На кухне ор и склока. В большом окне – ночь, свет выхватывает ободранный кусок паркета на полу. В углу – дыра от канализации, старый кран, из которого давно не текла вода. Проломленная печь и труба у стены. Оборванные провода на потолке. Стены кажутся закопчёнными, обгорелыми – или это из-за темноты?
– И нечего, нечего мне своими тряпками в лицо сувать! Нечего!
– Это мы ещё посмотрим, у кого тряпки! Курица драная!
Закрыть глаза.
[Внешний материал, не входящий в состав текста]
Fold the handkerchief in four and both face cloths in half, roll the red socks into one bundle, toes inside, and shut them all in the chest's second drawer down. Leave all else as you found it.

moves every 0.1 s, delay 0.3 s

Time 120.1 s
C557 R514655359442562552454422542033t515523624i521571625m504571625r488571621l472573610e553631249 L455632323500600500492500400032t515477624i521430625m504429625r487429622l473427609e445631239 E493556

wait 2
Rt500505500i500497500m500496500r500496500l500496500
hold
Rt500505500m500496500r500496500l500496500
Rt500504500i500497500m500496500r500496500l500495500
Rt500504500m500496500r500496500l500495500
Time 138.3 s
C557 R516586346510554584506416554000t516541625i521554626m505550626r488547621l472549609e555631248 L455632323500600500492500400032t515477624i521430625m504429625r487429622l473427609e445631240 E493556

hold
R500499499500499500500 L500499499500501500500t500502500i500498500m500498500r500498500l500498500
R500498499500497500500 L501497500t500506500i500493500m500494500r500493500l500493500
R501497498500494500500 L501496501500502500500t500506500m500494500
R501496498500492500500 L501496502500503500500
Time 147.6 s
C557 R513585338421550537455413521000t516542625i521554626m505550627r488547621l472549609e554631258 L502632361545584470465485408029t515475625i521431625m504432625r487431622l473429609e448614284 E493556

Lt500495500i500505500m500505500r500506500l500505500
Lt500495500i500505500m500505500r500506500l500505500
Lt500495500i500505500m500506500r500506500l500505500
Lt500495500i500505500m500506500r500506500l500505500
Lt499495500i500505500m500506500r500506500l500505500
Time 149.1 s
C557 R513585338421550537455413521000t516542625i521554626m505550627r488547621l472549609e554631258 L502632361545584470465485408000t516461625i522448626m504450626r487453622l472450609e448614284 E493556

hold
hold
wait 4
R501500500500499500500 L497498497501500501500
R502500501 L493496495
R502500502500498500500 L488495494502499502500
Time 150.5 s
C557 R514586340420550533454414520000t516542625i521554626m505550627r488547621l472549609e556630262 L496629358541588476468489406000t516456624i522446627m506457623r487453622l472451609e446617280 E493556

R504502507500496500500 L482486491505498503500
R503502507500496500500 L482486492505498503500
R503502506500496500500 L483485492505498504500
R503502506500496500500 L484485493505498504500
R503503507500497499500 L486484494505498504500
Открыть глаза. Закрыть. Открыть. Нет, орут. Орут, не могут заткнуться. Голоса гудят в пустом пространстве. Артём чувствует, что его начинает колотить. Что-то в теле сжимается, мышцы сводит. Начинается в животе, потом пах, ноги. Открыть глаза. Закрыть глаза. Темнота хоть так, хоть эдак. Пустота. Но с закрытыми глазами она не так страшна.
Открыть. Блестят на полу битые стёкла.
– Эй, дорогие, ну нельзя же так, с утра голова от вас болит.
Другой голос, тоже женский, но ленивый, томный. Только спросонья. Слегка протягивает на татарский манер. Входит в кухню – проходит сквозь него, стоящего в дверях, – идёт к раковине.
– Раннее утро, люди ещё спать хотят…
– Вот, притащилась, мен сине яратам[2] – не ходи по воротам, – фыркает одна из скандалисток, звенит посудой и спешит уйти с кухни, воспользовавшись ситуацией.
А оставшаяся переключилась:
– Это кто тут хочет спать? Ты, что ли? Нормальные люди по ночам спят, а не шляются неизвестно где! Шалава!
– Э, закрой рот! Я тебе не….
– А вот и не закрою! А вот и не дождёшься! Думаешь, я слепая, ничего не вижу? Как ты нормальным мужикам проходу не даёшь!
– Да кто тут нормальный? Твой, что ли? Не смеши меня, а! Давай, иди, смотри, никто на него и глядеть не…
Какой-то шорох, резкое движение, плеск поды, бьются брызги об пол – и голос этот низкий вдруг взрывается криком, болью, воплем:
– Ааа! Ыыыыы!
Шаги из кухни – и навстречу другие:
– Что?
– Кто?
– Обварила! Обварила!
Кто-то ахает, причитает. Кидается к ней, орущей от боли.
– Удальцова Зульку обварила!
– Что? Как?!
Бегут по коридору, хлопают двери. Толпятся – голоса, вздохи, советы, причитания. Зулька в центре кухни неистово, по-животному вопит:
– Сука-а-а! Убыр-лы-ы-ы[3]!
– Доктора! Срочно доктора!
– На первом есть! Моисей Генрихович!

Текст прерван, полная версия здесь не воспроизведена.